On Losses, Pauses, Jumps, and the Wideband E-Model
Author(s) -
Muhammad Adil Raja,
Anna Jagodzinska,
Vincent Barriac
Publication year - 2017
Publication title -
ieee access
Language(s) - English
Resource type - Journals
SCImago Journal Rank - 0.587
H-Index - 127
ISSN - 2169-3536
DOI - 10.1109/access.2017.2705428
Subject(s) - aerospace , bioengineering , communication, networking and broadcast technologies , components, circuits, devices and systems , computing and processing , engineered materials, dielectrics and plasmas , engineering profession , fields, waves and electromagnetics , general topics for engineers , geoscience , nuclear engineering , photonics and electrooptics , power, energy and industry applications , robotics and control systems , signal processing and analysis , transportation
There is an increasing interest in upgrading the E-Model, a parametric tool for speech quality estimation, to the wideband and super-wideband contexts. The main motivation behind this has been to quantify the quality gain lent by various new codecs and communication situations. There have been numerous such contributions, and all of them have been more or less successful. This paper reports on an extension of the E-Model to the mixed narrowband/wideband (NB/WB) context. More specifically, we take a novel approach toward deriving effective equipment impairment factors (Ie,WB,eff ) by considering additional impairments related to the underlying communications network. These additional impairments are the pause and jump temporal discontinuities along with network-related loss and pure codec-related impairments. While the effect of loss is a thoroughly studied topic and has been integrated into the E-Model, pauses and jumps have been given little attention. Pauses and jumps manifest themselves as temporal dilation and contraction, respectively, in the resulting speech signal that is presented to the listener and are normally caused by jitter and jitter buffer interaction. In this paper, we initially present a fourstate Markov model to characterize, and also emulate, loss, pause, and jump impairments. Then, we present alternative models for computing effective equipment impairment models.
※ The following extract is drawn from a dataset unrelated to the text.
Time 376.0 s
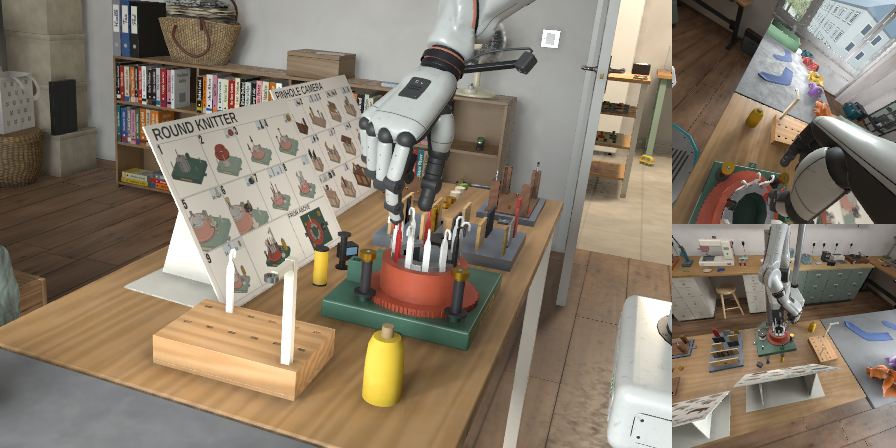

A large number of test stimuli were generated using different NB and WB codecs. WB-PESQ was used to evaluate the stimuli. Genetic programming was employed to derive equipment impairment factors. The proposed models have a high correlation with WB-PESQ. We claim that the models proposed by us outperform the existing E-Model by a factor of approximately 29% while using WB-PESQ as a reference model. The models also outperform the E-Model against results from auditory tests. It is also shown that the models outperform the results of multiple linear regressions.